|Botanical: Carum carvi
Family: Umbelliferae (carrot) - Apiaceae (parsley)
Other common names: Kummel, Caraway Fruit, Oleum Carvi, Oleum Cari
Another old favorite in the kitchen, Caraway Seed is also an old favorite herbal digestive aid and appetite stimulant that has long been used to relieve indigestion and gas. Try it for other digestive problems as well, including constipation, heartburn, colic and irritable bowel syndrome (IBS). Caraway has a spicy past: It was used in ancient times as an aphrodisiac in love potions.
The information presented herein by Herbal Extracts Plus is intended for educational purposes only. These statements have not been evaluated by the FDA and are not intended to diagnose, cure, treat or prevent disease. Individual results may vary, and before using any supplements, it is always advisable to consult with your own health care provider.

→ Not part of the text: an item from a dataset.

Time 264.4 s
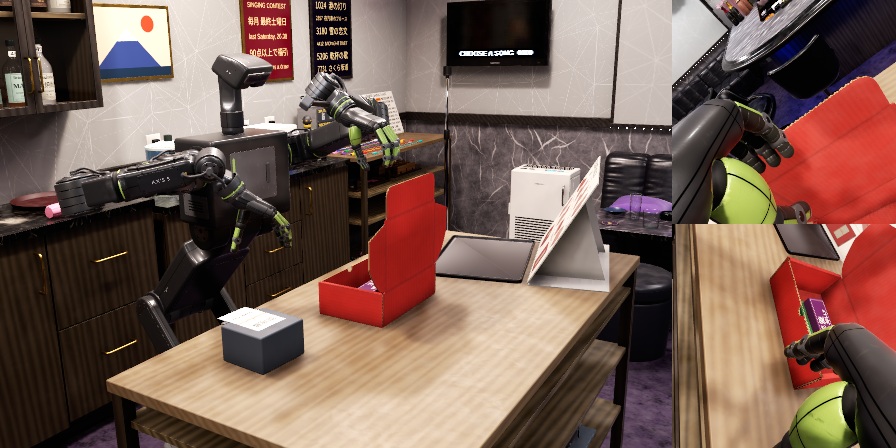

Caraway is an annual or biennial herb with finely divided leaves and slender stems that grow from one to two feet in height and are topped by small white flowers. The plant has long taproots that can effectively break up and aerate heavy soils. It is native to the Old World and had been used in the Middle East for five thousand years before its introduction to Europe in the thirteenth century. Caraway grows wild in Europe and temperate parts of Asia and was naturalized in the United States and Great Britain. It is cultivated commercially in Morocco, Holland and England for culinary and medicinal purposes. An herb with a pedigree, Caraway has been found in the remains of Stone Age meals, Egyptian tombs and ancient caravan stops along the Silk Road. Its botanical genus name, according to the first-century naturalist, Pliny, was derived from Caria, an ancient region of Asia Minor, and the name Caraway comes down to us from ancient Arabic peoples who called the seeds karawya, the name they still bear in the East. Years ago, Caraway was believed to have magnetic properties, and potions were used to attract a person's love. Moreover, Caraway Seeds were sprinkled on people's most prized possessions to protect them from theft, or at least magically hold any would-be thief in place until the owner returned. Caraway Seeds were widely known for their mildly spicy, aromatic flavor that were not only used in herbal medicine, helping to relieve digestive ailments (Dioscorides even prescribed Caraway for "pale-faced girls"), but it has also been an important ingredient in baked goods, soups, salads, cordials, confectionery, soaps and perfumery. The typical fragrance of Caraway is produced by carvone, which comprises much of the volatile oils in the seeds and said to have both stimulating and anesthetic effects. Other volatile oil compounds include and to a lessor extent dihydrocarvone, dihydrocarveol, carveol, d-perillyl alcohol and d-dihydropinol; the oils of Caraway grown in different locations differ from each other in quantity, quality and composition.
Caraway Seed is famous for improving the appetite and treating conditions of the digestive system, including heartburn, indigestion, colic, nausea, upset stomach and stomach ulcers. It is also considered a harmless calmative.
As a further aid to the digestive system, Caraway relieves constipation, expels flatulence and eases the "griping" (pain and grumbling) in the bowels and intestines that frequently accompanies gas. Herbalists consider it one of the most important herbs for strengthening the intestines.
Caraway Seed is considered an antispasmodic and helps to relieve uterine and menstrual cramps.
For centuries midwives used Caraway to stimulate breast milk in nursing mothers and for easing colic in infants.
Caraway Seed is thought to have both antiseptic and anesthetic properties. It is said to make an excellent mouthwash, ease laryngitis and even relieve dental pain.
As an effective herbal expectorant, Caraway Seed is said to encourage productive coughs due to colds and relieve bronchitis.
Currently, there are no known warnings or contraindications with the use of Caraway Seed Herbal Supplement.